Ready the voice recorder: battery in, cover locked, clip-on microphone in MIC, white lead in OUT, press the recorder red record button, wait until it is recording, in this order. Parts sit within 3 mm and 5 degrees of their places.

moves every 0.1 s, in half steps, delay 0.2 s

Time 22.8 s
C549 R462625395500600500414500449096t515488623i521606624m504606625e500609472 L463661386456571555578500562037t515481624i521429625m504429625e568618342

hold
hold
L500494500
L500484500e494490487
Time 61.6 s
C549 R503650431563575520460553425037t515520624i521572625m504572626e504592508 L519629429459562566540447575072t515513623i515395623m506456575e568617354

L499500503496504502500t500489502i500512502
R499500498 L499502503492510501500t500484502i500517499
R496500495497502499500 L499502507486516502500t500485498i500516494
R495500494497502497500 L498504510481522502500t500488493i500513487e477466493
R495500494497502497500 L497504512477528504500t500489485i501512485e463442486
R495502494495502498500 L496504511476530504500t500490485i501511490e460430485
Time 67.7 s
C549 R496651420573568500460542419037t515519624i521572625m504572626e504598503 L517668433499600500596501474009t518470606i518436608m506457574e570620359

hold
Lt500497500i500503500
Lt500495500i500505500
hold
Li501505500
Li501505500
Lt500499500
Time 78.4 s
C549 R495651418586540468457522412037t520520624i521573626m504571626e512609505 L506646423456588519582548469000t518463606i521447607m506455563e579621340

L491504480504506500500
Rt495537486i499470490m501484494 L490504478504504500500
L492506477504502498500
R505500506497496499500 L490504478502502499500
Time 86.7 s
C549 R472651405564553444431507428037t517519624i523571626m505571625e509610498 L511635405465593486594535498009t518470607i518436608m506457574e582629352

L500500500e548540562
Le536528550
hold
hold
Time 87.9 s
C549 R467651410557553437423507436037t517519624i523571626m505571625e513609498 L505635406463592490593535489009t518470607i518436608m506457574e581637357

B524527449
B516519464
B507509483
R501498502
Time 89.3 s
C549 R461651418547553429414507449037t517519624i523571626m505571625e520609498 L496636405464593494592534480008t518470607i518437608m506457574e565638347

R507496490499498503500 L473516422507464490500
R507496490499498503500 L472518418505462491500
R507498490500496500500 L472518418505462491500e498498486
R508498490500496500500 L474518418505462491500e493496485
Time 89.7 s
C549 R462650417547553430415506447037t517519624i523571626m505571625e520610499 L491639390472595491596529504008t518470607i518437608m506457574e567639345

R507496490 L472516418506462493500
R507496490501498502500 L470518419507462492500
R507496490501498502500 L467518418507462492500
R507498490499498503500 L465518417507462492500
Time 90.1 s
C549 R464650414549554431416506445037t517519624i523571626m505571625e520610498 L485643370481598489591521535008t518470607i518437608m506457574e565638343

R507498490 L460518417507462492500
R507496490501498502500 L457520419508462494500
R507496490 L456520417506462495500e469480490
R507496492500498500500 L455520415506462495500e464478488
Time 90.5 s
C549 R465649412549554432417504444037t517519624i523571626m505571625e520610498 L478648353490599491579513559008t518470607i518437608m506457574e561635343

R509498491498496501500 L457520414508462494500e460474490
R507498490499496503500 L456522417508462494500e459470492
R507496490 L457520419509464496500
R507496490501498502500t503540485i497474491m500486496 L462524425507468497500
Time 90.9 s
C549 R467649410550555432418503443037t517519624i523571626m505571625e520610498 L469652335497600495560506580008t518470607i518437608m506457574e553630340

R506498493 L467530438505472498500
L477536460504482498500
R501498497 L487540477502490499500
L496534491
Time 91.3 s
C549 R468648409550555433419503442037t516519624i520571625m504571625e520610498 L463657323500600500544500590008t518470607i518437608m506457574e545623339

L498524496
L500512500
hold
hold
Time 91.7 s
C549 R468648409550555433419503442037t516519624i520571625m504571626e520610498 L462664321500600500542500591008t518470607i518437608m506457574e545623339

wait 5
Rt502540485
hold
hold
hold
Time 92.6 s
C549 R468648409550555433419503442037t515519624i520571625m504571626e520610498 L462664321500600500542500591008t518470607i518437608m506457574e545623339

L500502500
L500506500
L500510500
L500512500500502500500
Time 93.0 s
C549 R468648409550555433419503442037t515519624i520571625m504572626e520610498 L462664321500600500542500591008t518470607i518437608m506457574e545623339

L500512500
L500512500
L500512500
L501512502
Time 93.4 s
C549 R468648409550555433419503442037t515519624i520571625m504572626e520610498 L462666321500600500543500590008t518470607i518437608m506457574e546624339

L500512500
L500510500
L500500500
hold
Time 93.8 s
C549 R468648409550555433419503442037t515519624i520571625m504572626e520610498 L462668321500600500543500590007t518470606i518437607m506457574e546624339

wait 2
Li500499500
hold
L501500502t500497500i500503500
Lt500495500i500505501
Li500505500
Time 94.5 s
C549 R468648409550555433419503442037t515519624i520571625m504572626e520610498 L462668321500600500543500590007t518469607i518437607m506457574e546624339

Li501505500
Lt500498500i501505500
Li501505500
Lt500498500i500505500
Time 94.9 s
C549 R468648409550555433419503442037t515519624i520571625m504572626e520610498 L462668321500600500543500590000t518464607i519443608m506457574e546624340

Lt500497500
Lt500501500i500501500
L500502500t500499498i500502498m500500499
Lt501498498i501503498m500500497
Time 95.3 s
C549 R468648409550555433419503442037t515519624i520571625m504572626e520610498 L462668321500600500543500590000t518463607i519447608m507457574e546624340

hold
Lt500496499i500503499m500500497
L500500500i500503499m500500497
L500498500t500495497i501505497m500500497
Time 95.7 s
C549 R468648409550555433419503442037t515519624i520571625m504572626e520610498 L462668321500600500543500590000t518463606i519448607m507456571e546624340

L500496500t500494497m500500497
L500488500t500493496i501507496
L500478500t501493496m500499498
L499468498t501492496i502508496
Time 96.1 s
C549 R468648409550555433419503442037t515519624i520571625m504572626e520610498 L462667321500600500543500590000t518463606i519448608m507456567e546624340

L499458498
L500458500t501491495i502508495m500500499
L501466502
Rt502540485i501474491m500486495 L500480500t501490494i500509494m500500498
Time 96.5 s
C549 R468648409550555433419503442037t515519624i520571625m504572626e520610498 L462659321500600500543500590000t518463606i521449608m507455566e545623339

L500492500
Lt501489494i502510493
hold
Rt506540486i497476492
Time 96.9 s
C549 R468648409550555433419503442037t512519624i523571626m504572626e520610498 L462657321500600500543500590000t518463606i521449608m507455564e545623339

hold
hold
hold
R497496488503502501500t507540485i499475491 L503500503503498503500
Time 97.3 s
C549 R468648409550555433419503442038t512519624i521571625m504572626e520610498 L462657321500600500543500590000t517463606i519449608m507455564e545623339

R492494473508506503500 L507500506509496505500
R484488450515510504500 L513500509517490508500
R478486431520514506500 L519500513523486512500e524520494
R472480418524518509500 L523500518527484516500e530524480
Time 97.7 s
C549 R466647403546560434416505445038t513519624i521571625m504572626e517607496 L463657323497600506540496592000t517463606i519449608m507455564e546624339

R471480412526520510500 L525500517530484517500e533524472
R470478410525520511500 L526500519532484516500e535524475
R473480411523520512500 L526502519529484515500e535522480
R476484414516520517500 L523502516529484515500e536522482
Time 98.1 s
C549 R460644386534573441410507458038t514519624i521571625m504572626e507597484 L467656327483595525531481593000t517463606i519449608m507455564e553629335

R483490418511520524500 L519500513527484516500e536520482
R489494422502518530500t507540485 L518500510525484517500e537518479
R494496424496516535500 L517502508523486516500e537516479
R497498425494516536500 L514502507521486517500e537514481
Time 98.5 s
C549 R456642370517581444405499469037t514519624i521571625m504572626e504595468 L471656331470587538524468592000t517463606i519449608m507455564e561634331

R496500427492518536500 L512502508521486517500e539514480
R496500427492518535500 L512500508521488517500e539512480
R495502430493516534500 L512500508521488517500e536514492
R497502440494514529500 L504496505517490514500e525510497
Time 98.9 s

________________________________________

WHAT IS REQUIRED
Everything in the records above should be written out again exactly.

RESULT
Ready the voice recorder: battery in, cover locked, clip-on microphone in MIC, white lead in OUT, press the recorder red record button, wait until it is recording, in this order. Parts sit within 3 mm and 5 degrees of their places.

moves every 0.1 s, in half steps, delay 0.2 s

Time 22.8 s
C549 R462625395500600500414500449096t515488623i521606624m504606625e500609472 L463661386456571555578500562037t515481624i521429625m504429625e568618342

hold
hold
L500494500
L500484500e494490487
Time 61.6 s
C549 R503650431563575520460553425037t515520624i521572625m504572626e504592508 L519629429459562566540447575072t515513623i515395623m506456575e568617354

L499500503496504502500t500489502i500512502
R499500498 L499502503492510501500t500484502i500517499
R496500495497502499500 L499502507486516502500t500485498i500516494
R495500494497502497500 L498504510481522502500t500488493i500513487e477466493
R495500494497502497500 L497504512477528504500t500489485i501512485e463442486
R495502494495502498500 L496504511476530504500t500490485i501511490e460430485
Time 67.7 s
C549 R496651420573568500460542419037t515519624i521572625m504572626e504598503 L517668433499600500596501474009t518470606i518436608m506457574e570620359

hold
Lt500497500i500503500
Lt500495500i500505500
hold
Li501505500
Li501505500
Lt500499500
Time 78.4 s
C549 R495651418586540468457522412037t520520624i521573626m504571626e512609505 L506646423456588519582548469000t518463606i521447607m506455563e579621340

L491504480504506500500
Rt495537486i499470490m501484494 L490504478504504500500
L492506477504502498500
R505500506497496499500 L490504478502502499500
Time 86.7 s
C549 R472651405564553444431507428037t517519624i523571626m505571625e509610498 L511635405465593486594535498009t518470607i518436608m506457574e582629352

L500500500e548540562
Le536528550
hold
hold
Time 87.9 s
C549 R467651410557553437423507436037t517519624i523571626m505571625e513609498 L505635406463592490593535489009t518470607i518436608m506457574e581637357

B524527449
B516519464
B507509483
R501498502
Time 89.3 s
C549 R461651418547553429414507449037t517519624i523571626m505571625e520609498 L496636405464593494592534480008t518470607i518437608m506457574e565638347

R507496490499498503500 L473516422507464490500
R507496490499498503500 L472518418505462491500
R507498490500496500500 L472518418505462491500e498498486
R508498490500496500500 L474518418505462491500e493496485
Time 89.7 s
C549 R462650417547553430415506447037t517519624i523571626m505571625e520610499 L491639390472595491596529504008t518470607i518437608m506457574e567639345

R507496490 L472516418506462493500
R507496490501498502500 L470518419507462492500
R507496490501498502500 L467518418507462492500
R507498490499498503500 L465518417507462492500
Time 90.1 s
C549 R464650414549554431416506445037t517519624i523571626m505571625e520610498 L485643370481598489591521535008t518470607i518437608m506457574e565638343

R507498490 L460518417507462492500
R507496490501498502500 L457520419508462494500
R507496490 L456520417506462495500e469480490
R507496492500498500500 L455520415506462495500e464478488
Time 90.5 s
C549 R465649412549554432417504444037t517519624i523571626m505571625e520610498 L478648353490599491579513559008t518470607i518437608m506457574e561635343

R509498491498496501500 L457520414508462494500e460474490
R507498490499496503500 L456522417508462494500e459470492
R507496490 L457520419509464496500
R507496490501498502500t503540485i497474491m500486496 L462524425507468497500
Time 90.9 s
C549 R467649410550555432418503443037t517519624i523571626m505571625e520610498 L469652335497600495560506580008t518470607i518437608m506457574e553630340

R506498493 L467530438505472498500
L477536460504482498500
R501498497 L487540477502490499500
L496534491
Time 91.3 s
C549 R468648409550555433419503442037t516519624i520571625m504571625e520610498 L463657323500600500544500590008t518470607i518437608m506457574e545623339

L498524496
L500512500
hold
hold
Time 91.7 s
C549 R468648409550555433419503442037t516519624i520571625m504571626e520610498 L462664321500600500542500591008t518470607i518437608m506457574e545623339

wait 5
Rt502540485
hold
hold
hold
Time 92.6 s
C549 R468648409550555433419503442037t515519624i520571625m504571626e520610498 L462664321500600500542500591008t518470607i518437608m506457574e545623339

L500502500
L500506500
L500510500
L500512500500502500500
Time 93.0 s
C549 R468648409550555433419503442037t515519624i520571625m504572626e520610498 L462664321500600500542500591008t518470607i518437608m506457574e545623339

L500512500
L500512500
L500512500
L501512502
Time 93.4 s
C549 R468648409550555433419503442037t515519624i520571625m504572626e520610498 L462666321500600500543500590008t518470607i518437608m506457574e546624339

L500512500
L500510500
L500500500
hold
Time 93.8 s
C549 R468648409550555433419503442037t515519624i520571625m504572626e520610498 L462668321500600500543500590007t518470606i518437607m506457574e546624339

wait 2
Li500499500
hold
L501500502t500497500i500503500
Lt500495500i500505501
Li500505500
Time 94.5 s
C549 R468648409550555433419503442037t515519624i520571625m504572626e520610498 L462668321500600500543500590007t518469607i518437607m506457574e546624339

Li501505500
Lt500498500i501505500
Li501505500
Lt500498500i500505500
Time 94.9 s
C549 R468648409550555433419503442037t515519624i520571625m504572626e520610498 L462668321500600500543500590000t518464607i519443608m506457574e546624340

Lt500497500
Lt500501500i500501500
L500502500t500499498i500502498m500500499
Lt501498498i501503498m500500497
Time 95.3 s
C549 R468648409550555433419503442037t515519624i520571625m504572626e520610498 L462668321500600500543500590000t518463607i519447608m507457574e546624340

hold
Lt500496499i500503499m500500497
L500500500i500503499m500500497
L500498500t500495497i501505497m500500497
Time 95.7 s
C549 R468648409550555433419503442037t515519624i520571625m504572626e520610498 L462668321500600500543500590000t518463606i519448607m507456571e546624340

L500496500t500494497m500500497
L500488500t500493496i501507496
L500478500t501493496m500499498
L499468498t501492496i502508496
Time 96.1 s
C549 R468648409550555433419503442037t515519624i520571625m504572626e520610498 L462667321500600500543500590000t518463606i519448608m507456567e546624340

L499458498
L500458500t501491495i502508495m500500499
L501466502
Rt502540485i501474491m500486495 L500480500t501490494i500509494m500500498
Time 96.5 s
C549 R468648409550555433419503442037t515519624i520571625m504572626e520610498 L462659321500600500543500590000t518463606i521449608m507455566e545623339

L500492500
Lt501489494i502510493
hold
Rt506540486i497476492
Time 96.9 s
C549 R468648409550555433419503442037t512519624i523571626m504572626e520610498 L462657321500600500543500590000t518463606i521449608m507455564e545623339

hold
hold
hold
R497496488503502501500t507540485i499475491 L503500503503498503500
Time 97.3 s
C549 R468648409550555433419503442038t512519624i521571625m504572626e520610498 L462657321500600500543500590000t517463606i519449608m507455564e545623339

R492494473508506503500 L507500506509496505500
R484488450515510504500 L513500509517490508500
R478486431520514506500 L519500513523486512500e524520494
R472480418524518509500 L523500518527484516500e530524480
Time 97.7 s
C549 R466647403546560434416505445038t513519624i521571625m504572626e517607496 L463657323497600506540496592000t517463606i519449608m507455564e546624339

R471480412526520510500 L525500517530484517500e533524472
R470478410525520511500 L526500519532484516500e535524475
R473480411523520512500 L526502519529484515500e535522480
R476484414516520517500 L523502516529484515500e536522482
Time 98.1 s
C549 R460644386534573441410507458038t514519624i521571625m504572626e507597484 L467656327483595525531481593000t517463606i519449608m507455564e553629335

R483490418511520524500 L519500513527484516500e536520482
R489494422502518530500t507540485 L518500510525484517500e537518479
R494496424496516535500 L517502508523486516500e537516479
R497498425494516536500 L514502507521486517500e537514481
Time 98.5 s
C549 R456642370517581444405499469037t514519624i521571625m504572626e504595468 L471656331470587538524468592000t517463606i519449608m507455564e561634331

R496500427492518536500 L512502508521486517500e539514480
R496500427492518535500 L512500508521488517500e539512480
R495502430493516534500 L512500508521488517500e536514492
R497502440494514529500 L504496505517490514500e525510497
Time 98.9 s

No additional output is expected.